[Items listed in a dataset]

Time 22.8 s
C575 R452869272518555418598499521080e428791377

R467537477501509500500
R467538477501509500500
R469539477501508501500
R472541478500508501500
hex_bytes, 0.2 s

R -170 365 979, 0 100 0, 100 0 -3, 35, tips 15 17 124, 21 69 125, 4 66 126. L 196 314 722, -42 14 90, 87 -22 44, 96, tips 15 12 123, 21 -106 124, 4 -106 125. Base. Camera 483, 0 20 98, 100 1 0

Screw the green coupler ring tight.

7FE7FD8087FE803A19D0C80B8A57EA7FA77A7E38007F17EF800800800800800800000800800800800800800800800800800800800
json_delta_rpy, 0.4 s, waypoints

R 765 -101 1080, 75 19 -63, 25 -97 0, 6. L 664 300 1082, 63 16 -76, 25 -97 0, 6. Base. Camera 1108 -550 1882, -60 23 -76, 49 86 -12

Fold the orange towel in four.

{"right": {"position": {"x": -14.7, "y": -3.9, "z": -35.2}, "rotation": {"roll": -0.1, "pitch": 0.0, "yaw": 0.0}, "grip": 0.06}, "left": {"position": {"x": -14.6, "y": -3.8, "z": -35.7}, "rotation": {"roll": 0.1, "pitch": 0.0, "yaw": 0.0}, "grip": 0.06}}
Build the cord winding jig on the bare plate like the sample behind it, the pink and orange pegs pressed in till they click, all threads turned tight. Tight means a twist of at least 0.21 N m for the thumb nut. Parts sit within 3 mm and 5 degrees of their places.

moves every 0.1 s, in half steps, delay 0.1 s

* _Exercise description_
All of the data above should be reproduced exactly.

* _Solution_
Time 22.8 s
C575 R452869272518555418598499521080e428791377

R467537477501509500500
R467538477501509500500
R469539477501508501500
R472541478500508501500
hex_bytes, 0.2 s

R -170 365 979, 0 100 0, 100 0 -3, 35, tips 15 17 124, 21 69 125, 4 66 126. L 196 314 722, -42 14 90, 87 -22 44, 96, tips 15 12 123, 21 -106 124, 4 -106 125. Base. Camera 483, 0 20 98, 100 1 0

Screw the green coupler ring tight.

7FE7FD8087FE803A19D0C80B8A57EA7FA77A7E38007F17EF800800800800800800000800800800800800800800800800800800800
json_delta_rpy, 0.4 s, waypoints

R 765 -101 1080, 75 19 -63, 25 -97 0, 6. L 664 300 1082, 63 16 -76, 25 -97 0, 6. Base. Camera 1108 -550 1882, -60 23 -76, 49 86 -12

Fold the orange towel in four.

{"right": {"position": {"x": -14.7, "y": -3.9, "z": -35.2}, "rotation": {"roll": -0.1, "pitch": 0.0, "yaw": 0.0}, "grip": 0.06}, "left": {"position": {"x": -14.6, "y": -3.8, "z": -35.7}, "rotation": {"roll": 0.1, "pitch": 0.0, "yaw": 0.0}, "grip": 0.06}}
Build the cord winding jig on the bare plate like the sample behind it, the pink and orange pegs pressed in till they click, all threads turned tight. Tight means a twist of at least 0.21 N m for the thumb nut. Parts sit within 3 mm and 5 degrees of their places.

moves every 0.1 s, in half steps, delay 0.1 s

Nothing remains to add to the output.